Dask: Dask is a flexible library for parallel computing in Python. It provides dynamic task scheduling and out-of-memory big data collections.
JAX: JAX uses an improved Autograd implementation in combination with XLA to compile and run your Python/NumPy programs on CPUs, GPUs and TPUs. It enables composable function transformations and can differentiate through loops, branches, recursion, closures, and it can take derivatives of derivatives of derivatives.
PyTorch: PyTorch is a tensor computation (like NumPy) library with strong GPU acceleration that enables building deep neural networks on a tape-based autograd system. It includes data structures for multi-dimensional tensors and defines mathematical operations over these tensors, as well as utilities for efficient serializing of Tensors and arbitrary types, efficient compiling of ML models, and other useful utilities.
TensorFlow: TensorFlow is an end-to-end platform for machine learning based on GPU-accelerated tensor computations.It has a comprehensive, flexible ecosystem of tools, libraries, and community resources that lets researchers push the state-of-the-art in ML and developers easily build and deploy ML-powered applications. It supports the following: Multidimensional-array based numeric computation (similar to NumPy.), GPU and distributed processing, automatic differentiation and more.
CuPy: CuPy is a NumPy/SciPy-compatible array library for GPU-accelerated computing with Python. It acts as a drop-in replacement to run existing NumPy/SciPy code on NVIDIA CUDA or AMD ROCm platforms.. It is essentially NumPy & SciPy for GPU. You can also easily make a custom CUDA kernel if you want to make your code run faster, requiring only a small code snippet of C++.

Packages for Fast DataFrame-Type Computations

Polars: Polars is a lightweight, fast multi-threaded, hybrid-streaming DataFrame library written in Rust using the Apache Arrow columnar format. It enables fast out-of-memory operations, lazy/eager execution, query optimization and more.
cuDF: cuDF is a Python GPU DataFrame library built on the Apache Arrow columnar memory format with a pandas-like API.
Vaex: Vaex is a highly-performant library for lazy out-of-core DataFrames, to visualize and explore big tabular datasets. It can apply operations on an N-dimensional grid up to a billion ( $10^9$ ) objects/rows per second and provides a set of sub-packages for various applications (visualisation, jupyter integration, data formats support, machine learning etc.)
PySpark: PySpark is an interface for Apache Spark in Python, with support for most of Spark’s features such as Spark SQL, DataFrame, Streaming, MLlib (Machine Learning) and Spark Core.
Modin: Modin is a drop-in replacement for pandas to instantly speed up your workflows by scaling pandas so it uses all of your cores.
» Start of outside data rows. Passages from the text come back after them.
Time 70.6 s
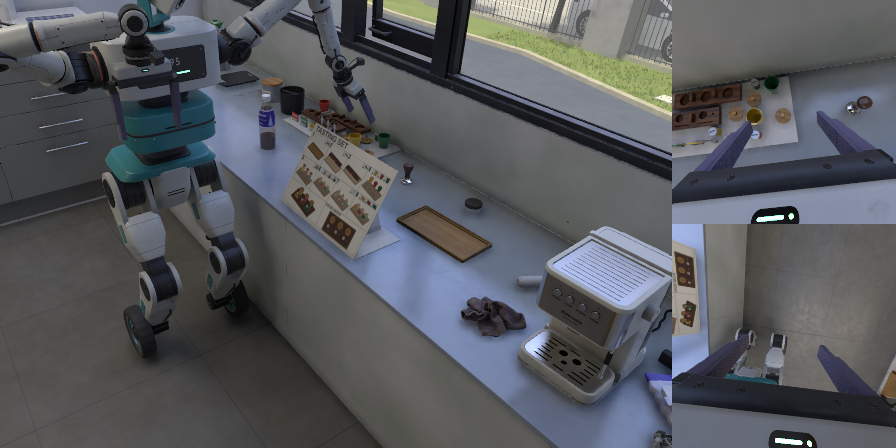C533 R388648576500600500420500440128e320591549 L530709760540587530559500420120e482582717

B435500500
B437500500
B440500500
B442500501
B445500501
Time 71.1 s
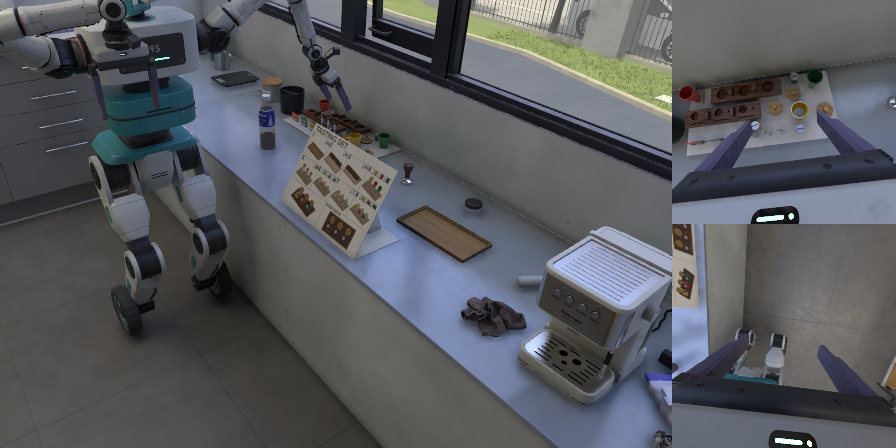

It is most likely the slowest barrier to entry for performance improvements on DataFrame operations: changing the import line is enough.

Packages Based on Just-in-time Compilation of Python Code

Numba: Numba is an open source JIT compiler that translates a subset of Python and NumPy code into fast machine code. It is designed to be used with NumPy arrays and functions and enables automatic threading, SIMD vectorization and GPU acceleration (CUDA only).
Taichi: Taichi is an open-source, imperative, parallel programming language for high-performance numerical computation embedded in Python. It uses just-in-time (JIT) compiler frameworks to offload the compute-intensive Python code to the native GPU or CPU instructions. Taichi can seamlessly interoperate with popular Python frameworks, such as NumPy, PyTorch, matplotlib, and pillow.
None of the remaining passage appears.